THE LIGHTHOUSE (2019). If 2016’s The Witch showed that writer-director Robert Eggers was a filmmaker worth watching, then The Lighthouse — one of the 10 best films of 2019 (go here for the complete Best & Worst) — demonstrates that all eyes should remain transfixed on his career. A shining beacon of originality, the film defies easy description, as it’s a black-and-white mood piece in which two men frequently talk while sitting at the dinner table. That might make this sound like My Dinner with Andre, except that art-house hit inexplicably didn’t make room for a mermaid in its tale. There’s possibly a touch of dementia in Willem Dafoe’s character of Thomas Wake, who has spent years taking care of a lighthouse off the coast of 19th century New England. Certainly, there’s a bit of Robert Shaw in his portrayal, as his constant barking and carousing stirs memories of Jaws’ garrulous Quint. Here, his tirades are directed at the new kid on the rock, Ephraim Winslow (Robert Pattinson in a superb performance that should finally shut up all Twilight detractors). Theirs is a testy relationship, but that’s only a fraction of the story. Winslow sees mermaids and tentacles when hallucinating (or is he?), while Wake is definitely up to something when he strips off his clothes and barricades himself at the top of the lighthouse. There’s also a scene that recalls Robert Aldrich’s classic noir nastiness Kiss Me Deadly, as well as a one-eyed seagull that could easily have joined the ranks of Hitchcock’s birds. Elliptical yet engrossing, The Lighthouse suggests early David Lynch by way of Greek mythology and literary horror.

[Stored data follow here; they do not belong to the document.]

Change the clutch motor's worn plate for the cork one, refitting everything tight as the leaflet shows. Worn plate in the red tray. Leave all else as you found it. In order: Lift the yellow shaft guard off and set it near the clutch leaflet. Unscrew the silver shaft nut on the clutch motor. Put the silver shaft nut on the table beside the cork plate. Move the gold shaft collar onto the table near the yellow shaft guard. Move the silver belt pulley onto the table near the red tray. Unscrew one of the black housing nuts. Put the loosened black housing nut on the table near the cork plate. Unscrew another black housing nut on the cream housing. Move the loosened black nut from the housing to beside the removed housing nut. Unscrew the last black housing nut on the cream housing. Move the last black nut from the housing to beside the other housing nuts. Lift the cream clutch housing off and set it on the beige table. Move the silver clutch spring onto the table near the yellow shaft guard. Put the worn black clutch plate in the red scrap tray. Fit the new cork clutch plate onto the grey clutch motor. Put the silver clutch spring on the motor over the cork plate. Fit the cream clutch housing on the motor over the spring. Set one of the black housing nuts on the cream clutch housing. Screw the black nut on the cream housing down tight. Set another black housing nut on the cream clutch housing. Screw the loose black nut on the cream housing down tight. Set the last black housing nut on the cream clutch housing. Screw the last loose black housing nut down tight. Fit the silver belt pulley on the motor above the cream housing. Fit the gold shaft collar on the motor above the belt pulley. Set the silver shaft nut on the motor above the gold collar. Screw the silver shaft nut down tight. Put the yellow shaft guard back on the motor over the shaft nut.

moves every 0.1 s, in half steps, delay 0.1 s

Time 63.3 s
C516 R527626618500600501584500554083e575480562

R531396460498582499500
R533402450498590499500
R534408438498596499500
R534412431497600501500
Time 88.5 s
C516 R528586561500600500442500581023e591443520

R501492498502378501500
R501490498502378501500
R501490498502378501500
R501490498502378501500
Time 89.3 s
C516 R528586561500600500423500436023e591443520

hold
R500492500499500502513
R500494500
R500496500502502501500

Blu-ray extras consist of audio commentary by Eggers; a behind-the-scenes featurette; and deleted scenes.

Movie: ★★★½

6passport
Raymond Huntley, Stanley Holloway, Basil Radford and Naunton Wayne in Passport to Pimlico (Photo: Film Movement & StudioCanal)

PASSPORT TO PIMLICO (1949) / THE TITFIELD THUNDERBOLT (1953). On the Blu-ray front, fans of Ealing Studios should find pleasure in the fact that the Kino label released three of the English outfit’s pictures last September (go here for reviews of the trio, all starring Alec Guinness) while Film Movement and StudioCanal jointly debuted two more late last month.

An Academy Award nominee for Best Story and Screenplay (courtesy of Ealing regular T.E.B. White), Passport to Pimlico examines the chaos that arises when it’s discovered that, according to recently unearthed documents, the Pimlico area of London actually falls under the jurisdiction of Burgundy, France. The locals are amused that they’re part of another country, but the situation turns terse when the British government attempts to bully them into returning to the U.K. fold. The comedy unwinds at a frenetic pace, supported by an able cast (including Margaret Rutherford as a historian excited about the discovery). If the tag team of Naunton Wayne and Basil Radford (cast as British bureaucrats) looks familiar, that’s because these actors were paired in a total of 12 pictures, all thanks to their scene-stealing antics as the fussy, cricket-loving passengers in Alfred Hitchcock’s 1938 classic The Lady Vanishes.

7titfield
Gabrielle Brune and Stanley Holloway in The Titfield Thunderbolt (Photo: Film Movement & StudioCanal)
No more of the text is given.